Geograficamente, o INE indica que a maior progressão salarial média acontece na região centro (mais 4,6%, para 850 euros) e no norte (mais 3,5%, para 827 euros líquidos).

Na região da Grande Lisboa, a subida do salário médio ficou ligeiramente abaixo da média nacional (mais 3,4%, até 1032 euros). No Algarve a subida foi parecida (mais 3,3%, para 837 euros). O terceiro pior registo na atualização salarial acontece na região do Alentejo, onde o salário médio avançou apenas 1,8%, até 838 euros líquidos mensais.
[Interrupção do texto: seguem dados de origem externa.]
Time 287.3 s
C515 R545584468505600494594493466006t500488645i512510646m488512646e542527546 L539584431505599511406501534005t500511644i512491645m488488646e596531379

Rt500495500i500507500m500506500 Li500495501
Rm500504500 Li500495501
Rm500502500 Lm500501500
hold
Nos Açores, o salário médio caiu 1,6%, para 788 euros. Na Madeira o salário médio estagnou (0%, ficou nos 796 euros).

Desemprego estabilizou

O inquérito ao emprego do terceiro trimestre mostra que o mercado de trabalho continuou a melhorar de forma genérica, embora se encontrem alguns atritos. Por exemplo, a taxa de desemprego nacional estabilizou nos 6,7% da população ativa. Interrompeu-se assim um ciclo de descidas, que durava há dois anos e meio. Este é também um dos valores mais baixos dos últimos 17 anos. «A população desempregada, estimada em 352,7 mil pessoas, manteve-se praticamente inalterada em relação ao trimestre precedente, interrompendo as diminuições trimestrais observadas desde o 2.º trimestre de 2016».

Por outro lado, «a taxa de desemprego dos jovens (15 a 24 anos) subiu para 20%».